• D'une vie à l'autre

    "D’une vie à l’autre", où l’histoire de jeunes Allemands aux identités volées

    C’est un scandale méconnu de l'Histoire du XXe siècle : le destin d'enfants allemands dont l'identité a été volée par la Stasi, le service de renseignement de l'Allemagne de l'Est, à des fins d'espionnage. Le film "D'une vie à l'autre", en salles mercredi, retrace leur histoire.

     


     

    Repère d'histoire 

    1933: Hitler est nommé chancelier

    1936: Fondation du premier lebensborn

    1940: Invasion de la Norvège par l'Allemagne

    1945: Reddition de l'Allemagne

    1949: Création de la RDA

    1950: Création de la Stasi

    1989: Chute du mur de Berlin

    1990: Réunification allemande

     


     

          Il y a parfois des films qui attirent l'attention du grand public sur un événement passé et contribuent, malgré le filtre de la fiction et ses inévitables simplifications, à ce qu'un pays fasse retour sur son histoire. D'une vie à l'autre (zwei leben) de George Maas, qui arrive sur nos écrans quelques mois après avoir triomphé Outre-Rhin est de ceux-là...

    A l'instar d'autres grands succès récents du cinéma allemand (lachute, la vie des autres, Hannah Arendt), il revisite avec acuité l'histoire tourmentée de notre grand voisin, dont il relate les soubresauts sur plus d'un demi-siècle.....

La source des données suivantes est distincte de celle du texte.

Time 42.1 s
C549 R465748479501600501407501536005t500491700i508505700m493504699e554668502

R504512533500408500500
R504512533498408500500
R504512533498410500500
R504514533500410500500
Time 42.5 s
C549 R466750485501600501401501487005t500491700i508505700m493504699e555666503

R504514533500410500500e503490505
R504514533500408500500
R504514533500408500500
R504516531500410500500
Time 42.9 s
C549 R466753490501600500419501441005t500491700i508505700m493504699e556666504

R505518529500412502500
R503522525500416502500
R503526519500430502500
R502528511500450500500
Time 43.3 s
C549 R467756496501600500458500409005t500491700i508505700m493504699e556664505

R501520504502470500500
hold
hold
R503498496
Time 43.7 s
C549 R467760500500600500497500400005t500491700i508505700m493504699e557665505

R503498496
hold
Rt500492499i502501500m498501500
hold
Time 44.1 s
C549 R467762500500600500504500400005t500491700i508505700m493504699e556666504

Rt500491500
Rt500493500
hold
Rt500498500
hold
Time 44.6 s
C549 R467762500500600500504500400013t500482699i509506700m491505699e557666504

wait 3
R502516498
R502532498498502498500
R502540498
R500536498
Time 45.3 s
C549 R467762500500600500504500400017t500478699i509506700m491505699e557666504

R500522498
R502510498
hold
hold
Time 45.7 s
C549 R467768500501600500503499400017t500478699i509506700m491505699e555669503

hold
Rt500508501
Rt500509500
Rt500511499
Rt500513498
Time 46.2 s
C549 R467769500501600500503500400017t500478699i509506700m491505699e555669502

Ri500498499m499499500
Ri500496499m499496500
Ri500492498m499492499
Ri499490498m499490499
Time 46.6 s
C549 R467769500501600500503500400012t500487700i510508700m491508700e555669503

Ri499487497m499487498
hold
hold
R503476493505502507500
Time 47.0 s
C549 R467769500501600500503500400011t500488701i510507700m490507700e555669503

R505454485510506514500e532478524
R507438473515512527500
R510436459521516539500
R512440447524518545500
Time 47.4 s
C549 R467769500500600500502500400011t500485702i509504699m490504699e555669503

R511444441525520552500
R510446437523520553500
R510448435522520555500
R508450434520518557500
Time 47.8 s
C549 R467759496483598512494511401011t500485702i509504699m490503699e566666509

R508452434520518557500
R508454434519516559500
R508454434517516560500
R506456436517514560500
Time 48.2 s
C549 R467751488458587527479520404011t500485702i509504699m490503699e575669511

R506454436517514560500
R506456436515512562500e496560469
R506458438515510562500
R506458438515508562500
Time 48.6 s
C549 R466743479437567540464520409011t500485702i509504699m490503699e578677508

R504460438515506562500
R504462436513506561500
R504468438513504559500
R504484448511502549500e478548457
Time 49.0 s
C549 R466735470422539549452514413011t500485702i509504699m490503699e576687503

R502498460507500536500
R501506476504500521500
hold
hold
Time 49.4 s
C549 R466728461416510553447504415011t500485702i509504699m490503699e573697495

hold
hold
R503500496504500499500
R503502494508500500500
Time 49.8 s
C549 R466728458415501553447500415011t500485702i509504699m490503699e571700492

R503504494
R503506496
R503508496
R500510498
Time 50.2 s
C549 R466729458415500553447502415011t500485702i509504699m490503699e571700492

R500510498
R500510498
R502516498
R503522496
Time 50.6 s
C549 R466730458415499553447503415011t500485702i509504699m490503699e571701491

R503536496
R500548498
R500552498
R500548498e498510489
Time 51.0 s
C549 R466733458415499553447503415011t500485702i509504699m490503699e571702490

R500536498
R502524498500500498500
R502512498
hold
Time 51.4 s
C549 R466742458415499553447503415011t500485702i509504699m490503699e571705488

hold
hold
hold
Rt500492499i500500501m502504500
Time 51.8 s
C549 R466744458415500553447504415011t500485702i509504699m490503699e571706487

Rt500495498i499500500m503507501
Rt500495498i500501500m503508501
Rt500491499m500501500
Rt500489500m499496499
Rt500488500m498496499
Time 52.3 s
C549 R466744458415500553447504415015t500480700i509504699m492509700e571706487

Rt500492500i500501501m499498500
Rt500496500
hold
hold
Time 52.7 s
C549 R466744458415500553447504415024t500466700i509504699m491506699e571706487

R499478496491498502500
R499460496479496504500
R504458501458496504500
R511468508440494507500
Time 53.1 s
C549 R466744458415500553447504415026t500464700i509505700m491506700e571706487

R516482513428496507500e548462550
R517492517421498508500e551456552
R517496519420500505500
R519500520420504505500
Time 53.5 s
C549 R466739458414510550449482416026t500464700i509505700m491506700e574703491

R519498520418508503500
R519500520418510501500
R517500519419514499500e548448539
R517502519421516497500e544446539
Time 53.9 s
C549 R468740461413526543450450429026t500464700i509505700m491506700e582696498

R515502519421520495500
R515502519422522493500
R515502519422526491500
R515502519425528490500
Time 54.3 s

    A travers le personnage fictif de Katrine Evenson, le film retrace une histoire aussi incroyablement romanesque que tragiquement véridique: comment le régime communiste est-allemand s'est servi des victimes de l'eugénisme nazi, les enfants du lebensborn, pour une opération d'espionnage à grande échelle des pays occidentaux....

     


    Le film: D'une vie à l'autre

    Un film de Georg Maas     Allemagne/Norvège        97 min

    Avec Juliane Köhler (Katrine Evensen Myrdal), Lyv Ullmann (Ase Evensen), Sven Nordin (Bjarte Myrdal), Ken Duken (Attornee Sven Solbach), Julia Bache-Wiig (Anne Myrdal)

    Synopsis

    Europe 1990, le mur de Berlin est tombé. Katrine a grandi en Allemagne de l'Est, et vit en Norvège depuis 20 ans. Elle est le fruit d'une relation entre une norvégienne et un soldat allemand pendant la seconde guerre mondiale. A sa naissance elle a été placée dans un orphelinat réservé aux enfants aryens. Elle parvient à s'échapper de la RDA des années plus tard pour rejoindre sa mère. Mais quand un avocat lui demande de témoigner dans un procès contre l'Etat norvégien au nom de ces "enfants de la honte", curieusement elle refuse. Progressivement de lourds secrets refont surface, dévoilant le rôle de la STASI, les services secrets de la RDA, dans le destin de ces enfants.

    Pour elle et ses proches, quel est le plus important? La vie qu'ils ont construite ensemble, ou le mensonge sur lequel elle repose?

    Au cinéma à partir du 7 Mai 2014.

     


    Le contexte historique

    Les enfants du "lebensborn"

    Pour comprendre l'histoire racontée par le film "D'une vie à l'autre", il faut remonter au 12 Décembre 1935, date de la fondation en Allemagne de l'association "lebensborn" (néologisme formé à partir de leben, la vie et de born qui signifie fontaine en vieil allemand).

    Imaginé par le Reichsführer-SS Heinrich Himmler dans le cadre de la politique d'eugénisme nazie, et géré directement par la SS, cet organisme avait pour but de sélectionner les "membre aryens de le race supérieure" et de les élever pour en faire la future élite du Reich.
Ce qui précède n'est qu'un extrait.